← Back to Intel
Markets June 8, 2026

FT Puts AI Disruption and the Iran War on the Same PE Slump Bill. Cooling Sits Inside Both Risk Factors.

The Financial Times' read on the private equity slowdown is the broader of the two majors covering it this week. The piece puts global private equity buyouts at roughly $172 billion in the first quarter of 2026, a 36 percent drop quarter over quarter, with exits down by about a third in the same window. The named drivers are AI disruption fears and the Iran conflict, treated as compound pressure on the dealmaking environment rather than two separate stories.

The AI Disruption Half is the Cooling-Adjacent Half

The FT frames the AI disruption pressure as a dealmaker problem. Buyers cannot agree on future cash flows when the underlying question, whether a software product is AI-native or AI-vulnerable, is unresolved at the time of purchase. That same uncertainty propagates into hardware infrastructure. Cooling vendors selling into hyperscale customers face a smaller version of the same question. If the workload mix at the buyer shifts harder toward inference and away from training, the rack density profile changes, and the cooling spec changes with it. The Intel Crescent Island air-cooled inference platform is the most visible expression of that uncertainty in product form.

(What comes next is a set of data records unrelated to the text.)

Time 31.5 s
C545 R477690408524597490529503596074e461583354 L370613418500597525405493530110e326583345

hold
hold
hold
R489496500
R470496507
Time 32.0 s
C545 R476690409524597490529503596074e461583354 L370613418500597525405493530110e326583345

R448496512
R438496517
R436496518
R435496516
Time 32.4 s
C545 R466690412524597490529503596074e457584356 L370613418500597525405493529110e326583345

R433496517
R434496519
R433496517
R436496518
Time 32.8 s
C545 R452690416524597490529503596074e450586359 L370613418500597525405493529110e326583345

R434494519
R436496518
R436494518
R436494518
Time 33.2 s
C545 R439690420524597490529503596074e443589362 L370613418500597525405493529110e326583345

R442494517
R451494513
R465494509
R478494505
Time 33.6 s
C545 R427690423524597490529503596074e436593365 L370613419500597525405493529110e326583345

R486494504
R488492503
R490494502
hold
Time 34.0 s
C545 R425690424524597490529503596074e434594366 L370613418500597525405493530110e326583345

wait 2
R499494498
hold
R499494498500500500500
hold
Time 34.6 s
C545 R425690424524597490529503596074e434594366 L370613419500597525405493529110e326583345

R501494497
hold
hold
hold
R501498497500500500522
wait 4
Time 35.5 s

The Iran War Half is the Other Half of Site Selection

We covered the geopolitical risk premium when Iranian drone strikes against Gulf data centers landed earlier this spring. The FT treats the same conflict here as a funds-flow pressure. Funds are slower to commit when the macro framing includes regional war. The cooling industry's sensitivity is two-sided. New Middle East capacity competes for the same vendor production lines as US and European capacity, and any slowdown in Middle East commitments frees up vendor capacity for elsewhere. A speedup in the conflict produces the opposite, with regional insurance and security costs flowing through to project budgets.

What Tech Buyout Specifics Say About the Cooling Pipeline

The FT cites global tech buyout value at roughly $9.3 billion across April and May 2026 combined, which is well below the historical run rate. That number is a useful temperature reading for the cooling vendor base contemplating its own sponsor-backed sale. Bloomberg reads the same data as a 70 percent plunge in tech deal value. Both framings point to the same procurement read: strategic buyers like Vertiv, Schneider, and Eaton have more leverage in the next twelve months than they did in the prior twelve, and cooling vendors looking for an exit should plan for a tighter, slower market.